Google Docs is still making Office non-essential for the average user. 90% of students have been purchasing Office for years in order to essentially perform the basic formatting provided by any rich-text editor purely for the purpose of compatibility.

>Google docs is fine for maybe 80% of use Which is able to undercut a good portion of Microsoft's market.

Keep in mind the original comment I was replying to:

>Subscription pricing requires the app to be so crucial you can‘t live without it.

MS Office is on its way to becoming redundant to the majority of users. The price is going to be less and less justified in the near future as Office loses its reputation as a crucial piece of software (at least for the average student/employee who doesn't need to perform very specific formatting or perform complex spreadsheet calculations).


You are forgetting the network effect.

Even if the average person doesn't need MS Office for their own work, there will always be this one prof that emails homework assignments in MS Word format, or the accountant that sends you an Excel Workbook to fill, etc.

Yes, if you're a programmer you can probably get away without Office.
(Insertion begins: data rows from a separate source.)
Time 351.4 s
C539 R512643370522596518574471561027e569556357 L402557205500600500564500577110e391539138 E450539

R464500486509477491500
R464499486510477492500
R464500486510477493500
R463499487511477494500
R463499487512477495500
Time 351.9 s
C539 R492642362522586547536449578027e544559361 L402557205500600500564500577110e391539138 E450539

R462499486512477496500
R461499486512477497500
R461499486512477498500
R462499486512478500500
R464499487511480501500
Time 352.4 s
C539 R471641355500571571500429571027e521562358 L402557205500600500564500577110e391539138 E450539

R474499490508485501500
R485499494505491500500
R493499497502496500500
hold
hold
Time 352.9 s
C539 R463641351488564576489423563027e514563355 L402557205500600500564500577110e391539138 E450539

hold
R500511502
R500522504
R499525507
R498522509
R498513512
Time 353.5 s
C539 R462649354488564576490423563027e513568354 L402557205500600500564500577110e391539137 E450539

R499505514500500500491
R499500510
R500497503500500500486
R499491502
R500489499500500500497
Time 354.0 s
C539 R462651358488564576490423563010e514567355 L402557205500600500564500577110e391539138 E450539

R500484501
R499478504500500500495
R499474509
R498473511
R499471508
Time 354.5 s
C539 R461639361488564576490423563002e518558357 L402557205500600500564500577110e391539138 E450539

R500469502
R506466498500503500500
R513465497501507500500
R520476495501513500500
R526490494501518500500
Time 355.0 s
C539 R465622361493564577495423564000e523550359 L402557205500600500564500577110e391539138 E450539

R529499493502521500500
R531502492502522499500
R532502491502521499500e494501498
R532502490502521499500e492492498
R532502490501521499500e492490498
But for many people who collaborate with others, having a copy of Word / Excel / Powrpoint is still pretty much essential.

(Side note: I hate people who use Google Docs for their presentations. "Oops, I guess I shouldn't have pressed the back button". "Sorry for the delay, the presentation should load any minute now". "Could everyone please turn off Wifi on their phones so the speaker can open his presentation!")


You can (and should) export the presentation to pdf or ppt before presenting.


> at least for the average student/employee who doesn't need to perform very specific formatting or perform complex spreadsheet calculations)

I think my point was I think that even a typical student will find google docs lacking, but perhaps it is usable enough.